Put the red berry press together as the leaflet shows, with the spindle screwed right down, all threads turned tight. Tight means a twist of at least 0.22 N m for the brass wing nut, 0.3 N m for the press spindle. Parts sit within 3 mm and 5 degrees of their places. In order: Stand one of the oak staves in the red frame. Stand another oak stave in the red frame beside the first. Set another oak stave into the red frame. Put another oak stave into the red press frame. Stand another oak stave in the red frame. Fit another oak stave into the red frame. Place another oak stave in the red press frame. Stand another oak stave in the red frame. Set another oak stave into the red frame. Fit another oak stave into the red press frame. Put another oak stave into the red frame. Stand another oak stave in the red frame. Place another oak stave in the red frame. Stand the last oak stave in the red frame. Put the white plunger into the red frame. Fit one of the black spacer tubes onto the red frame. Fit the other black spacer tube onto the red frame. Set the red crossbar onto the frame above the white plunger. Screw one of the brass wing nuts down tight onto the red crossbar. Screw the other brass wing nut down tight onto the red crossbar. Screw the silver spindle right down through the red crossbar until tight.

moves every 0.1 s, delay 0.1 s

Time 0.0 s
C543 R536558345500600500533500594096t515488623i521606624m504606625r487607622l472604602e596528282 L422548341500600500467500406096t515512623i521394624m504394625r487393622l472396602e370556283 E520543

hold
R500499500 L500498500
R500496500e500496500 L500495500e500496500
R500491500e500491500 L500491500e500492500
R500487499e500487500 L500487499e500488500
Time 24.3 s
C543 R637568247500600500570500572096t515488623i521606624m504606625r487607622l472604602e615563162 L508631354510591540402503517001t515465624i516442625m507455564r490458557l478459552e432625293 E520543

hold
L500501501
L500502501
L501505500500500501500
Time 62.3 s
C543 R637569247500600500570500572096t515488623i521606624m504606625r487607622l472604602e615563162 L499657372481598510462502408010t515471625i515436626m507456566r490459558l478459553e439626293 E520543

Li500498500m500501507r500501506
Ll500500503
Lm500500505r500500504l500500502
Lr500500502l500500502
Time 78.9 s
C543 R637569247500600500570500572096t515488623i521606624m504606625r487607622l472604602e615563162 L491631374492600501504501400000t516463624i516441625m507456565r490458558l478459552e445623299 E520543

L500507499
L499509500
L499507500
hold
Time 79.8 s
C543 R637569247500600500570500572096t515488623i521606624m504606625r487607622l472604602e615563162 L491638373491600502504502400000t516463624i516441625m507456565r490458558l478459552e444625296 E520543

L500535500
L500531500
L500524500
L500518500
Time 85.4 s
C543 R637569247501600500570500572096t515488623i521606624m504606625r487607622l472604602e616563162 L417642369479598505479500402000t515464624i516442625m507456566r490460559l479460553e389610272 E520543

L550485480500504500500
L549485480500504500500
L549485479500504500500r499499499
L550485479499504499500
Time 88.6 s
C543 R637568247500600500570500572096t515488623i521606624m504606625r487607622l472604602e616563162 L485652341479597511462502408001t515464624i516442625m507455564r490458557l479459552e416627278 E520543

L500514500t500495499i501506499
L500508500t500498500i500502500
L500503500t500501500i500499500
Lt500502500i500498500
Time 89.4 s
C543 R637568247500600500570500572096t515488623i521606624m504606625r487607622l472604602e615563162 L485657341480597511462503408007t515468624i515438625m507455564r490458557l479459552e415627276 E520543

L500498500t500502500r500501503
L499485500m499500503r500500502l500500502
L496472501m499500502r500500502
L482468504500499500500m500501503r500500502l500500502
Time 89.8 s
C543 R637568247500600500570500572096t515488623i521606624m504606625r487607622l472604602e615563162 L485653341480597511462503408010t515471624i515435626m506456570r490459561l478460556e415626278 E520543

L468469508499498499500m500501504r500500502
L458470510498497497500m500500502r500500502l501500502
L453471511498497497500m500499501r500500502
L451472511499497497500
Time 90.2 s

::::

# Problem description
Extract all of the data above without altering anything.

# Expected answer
Put the red berry press together as the leaflet shows, with the spindle screwed right down, all threads turned tight. Tight means a twist of at least 0.22 N m for the brass wing nut, 0.3 N m for the press spindle. Parts sit within 3 mm and 5 degrees of their places. In order: Stand one of the oak staves in the red frame. Stand another oak stave in the red frame beside the first. Set another oak stave into the red frame. Put another oak stave into the red press frame. Stand another oak stave in the red frame. Fit another oak stave into the red frame. Place another oak stave in the red press frame. Stand another oak stave in the red frame. Set another oak stave into the red frame. Fit another oak stave into the red press frame. Put another oak stave into the red frame. Stand another oak stave in the red frame. Place another oak stave in the red frame. Stand the last oak stave in the red frame. Put the white plunger into the red frame. Fit one of the black spacer tubes onto the red frame. Fit the other black spacer tube onto the red frame. Set the red crossbar onto the frame above the white plunger. Screw one of the brass wing nuts down tight onto the red crossbar. Screw the other brass wing nut down tight onto the red crossbar. Screw the silver spindle right down through the red crossbar until tight.

moves every 0.1 s, delay 0.1 s

Time 0.0 s
C543 R536558345500600500533500594096t515488623i521606624m504606625r487607622l472604602e596528282 L422548341500600500467500406096t515512623i521394624m504394625r487393622l472396602e370556283 E520543

hold
R500499500 L500498500
R500496500e500496500 L500495500e500496500
R500491500e500491500 L500491500e500492500
R500487499e500487500 L500487499e500488500
Time 24.3 s
C543 R637568247500600500570500572096t515488623i521606624m504606625r487607622l472604602e615563162 L508631354510591540402503517001t515465624i516442625m507455564r490458557l478459552e432625293 E520543

hold
L500501501
L500502501
L501505500500500501500
Time 62.3 s
C543 R637569247500600500570500572096t515488623i521606624m504606625r487607622l472604602e615563162 L499657372481598510462502408010t515471625i515436626m507456566r490459558l478459553e439626293 E520543

Li500498500m500501507r500501506
Ll500500503
Lm500500505r500500504l500500502
Lr500500502l500500502
Time 78.9 s
C543 R637569247500600500570500572096t515488623i521606624m504606625r487607622l472604602e615563162 L491631374492600501504501400000t516463624i516441625m507456565r490458558l478459552e445623299 E520543

L500507499
L499509500
L499507500
hold
Time 79.8 s
C543 R637569247500600500570500572096t515488623i521606624m504606625r487607622l472604602e615563162 L491638373491600502504502400000t516463624i516441625m507456565r490458558l478459552e444625296 E520543

L500535500
L500531500
L500524500
L500518500
Time 85.4 s
C543 R637569247501600500570500572096t515488623i521606624m504606625r487607622l472604602e616563162 L417642369479598505479500402000t515464624i516442625m507456566r490460559l479460553e389610272 E520543

L550485480500504500500
L549485480500504500500
L549485479500504500500r499499499
L550485479499504499500
Time 88.6 s
C543 R637568247500600500570500572096t515488623i521606624m504606625r487607622l472604602e616563162 L485652341479597511462502408001t515464624i516442625m507455564r490458557l479459552e416627278 E520543

L500514500t500495499i501506499
L500508500t500498500i500502500
L500503500t500501500i500499500
Lt500502500i500498500
Time 89.4 s
C543 R637568247500600500570500572096t515488623i521606624m504606625r487607622l472604602e615563162 L485657341480597511462503408007t515468624i515438625m507455564r490458557l479459552e415627276 E520543

L500498500t500502500r500501503
L499485500m499500503r500500502l500500502
L496472501m499500502r500500502
L482468504500499500500m500501503r500500502l500500502
Time 89.8 s
C543 R637568247500600500570500572096t515488623i521606624m504606625r487607622l472604602e615563162 L485653341480597511462503408010t515471624i515435626m506456570r490459561l478460556e415626278 E520543

L468469508499498499500m500501504r500500502
L458470510498497497500m500500502r500500502l501500502
L453471511498497497500m500499501r500500502
L451472511499497497500
Time 90.2 s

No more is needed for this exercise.